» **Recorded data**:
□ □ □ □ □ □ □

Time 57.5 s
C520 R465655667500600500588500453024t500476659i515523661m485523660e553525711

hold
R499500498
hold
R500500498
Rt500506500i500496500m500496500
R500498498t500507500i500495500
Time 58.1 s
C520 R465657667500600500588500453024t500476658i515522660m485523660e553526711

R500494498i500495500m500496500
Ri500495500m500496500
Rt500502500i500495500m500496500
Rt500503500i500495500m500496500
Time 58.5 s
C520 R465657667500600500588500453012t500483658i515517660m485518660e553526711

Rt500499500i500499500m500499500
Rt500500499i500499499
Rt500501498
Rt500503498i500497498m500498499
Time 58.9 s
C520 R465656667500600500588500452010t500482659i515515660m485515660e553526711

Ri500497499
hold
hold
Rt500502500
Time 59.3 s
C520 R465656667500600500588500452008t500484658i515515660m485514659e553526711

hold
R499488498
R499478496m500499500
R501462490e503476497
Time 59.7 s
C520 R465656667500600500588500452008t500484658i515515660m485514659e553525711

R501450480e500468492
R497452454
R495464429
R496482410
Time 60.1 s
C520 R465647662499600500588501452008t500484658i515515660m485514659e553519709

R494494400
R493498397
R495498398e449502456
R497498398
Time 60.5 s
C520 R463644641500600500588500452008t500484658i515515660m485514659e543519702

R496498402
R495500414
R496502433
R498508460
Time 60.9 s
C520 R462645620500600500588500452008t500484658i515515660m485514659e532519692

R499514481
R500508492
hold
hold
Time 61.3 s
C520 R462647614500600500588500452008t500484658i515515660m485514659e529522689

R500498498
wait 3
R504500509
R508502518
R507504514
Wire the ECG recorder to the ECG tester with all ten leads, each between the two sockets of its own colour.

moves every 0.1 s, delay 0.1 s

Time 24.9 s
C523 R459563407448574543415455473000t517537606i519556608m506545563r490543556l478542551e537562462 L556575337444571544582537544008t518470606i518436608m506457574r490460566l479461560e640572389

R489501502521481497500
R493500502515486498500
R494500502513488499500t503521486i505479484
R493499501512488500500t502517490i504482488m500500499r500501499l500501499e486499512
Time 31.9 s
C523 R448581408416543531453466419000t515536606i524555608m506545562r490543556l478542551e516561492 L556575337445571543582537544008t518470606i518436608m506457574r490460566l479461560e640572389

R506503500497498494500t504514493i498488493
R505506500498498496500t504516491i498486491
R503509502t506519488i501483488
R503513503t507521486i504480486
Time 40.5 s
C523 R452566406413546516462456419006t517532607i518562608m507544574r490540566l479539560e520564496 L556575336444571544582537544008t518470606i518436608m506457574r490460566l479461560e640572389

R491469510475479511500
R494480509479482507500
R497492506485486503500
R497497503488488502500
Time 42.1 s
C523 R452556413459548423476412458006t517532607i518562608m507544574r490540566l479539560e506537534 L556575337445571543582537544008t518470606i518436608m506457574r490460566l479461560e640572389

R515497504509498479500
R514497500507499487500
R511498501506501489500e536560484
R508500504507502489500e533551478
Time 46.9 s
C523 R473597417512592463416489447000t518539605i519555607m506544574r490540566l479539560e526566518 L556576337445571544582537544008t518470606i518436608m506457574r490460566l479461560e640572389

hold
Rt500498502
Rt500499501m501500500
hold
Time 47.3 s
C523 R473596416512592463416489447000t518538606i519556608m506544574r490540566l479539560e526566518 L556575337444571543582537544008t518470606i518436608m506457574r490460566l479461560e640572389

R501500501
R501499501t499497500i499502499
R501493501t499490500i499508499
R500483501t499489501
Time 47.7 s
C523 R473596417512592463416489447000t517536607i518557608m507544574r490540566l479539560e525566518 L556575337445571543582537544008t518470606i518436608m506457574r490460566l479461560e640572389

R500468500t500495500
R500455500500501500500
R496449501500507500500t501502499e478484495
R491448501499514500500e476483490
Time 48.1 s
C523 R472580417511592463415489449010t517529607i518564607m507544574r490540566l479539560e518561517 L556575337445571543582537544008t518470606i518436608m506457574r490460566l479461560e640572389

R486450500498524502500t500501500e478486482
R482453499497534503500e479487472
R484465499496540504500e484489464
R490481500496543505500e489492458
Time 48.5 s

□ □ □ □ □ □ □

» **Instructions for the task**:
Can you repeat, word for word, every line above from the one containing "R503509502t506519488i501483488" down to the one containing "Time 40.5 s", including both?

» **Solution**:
R503509502t506519488i501483488
R503513503t507521486i504480486
Time 40.5 s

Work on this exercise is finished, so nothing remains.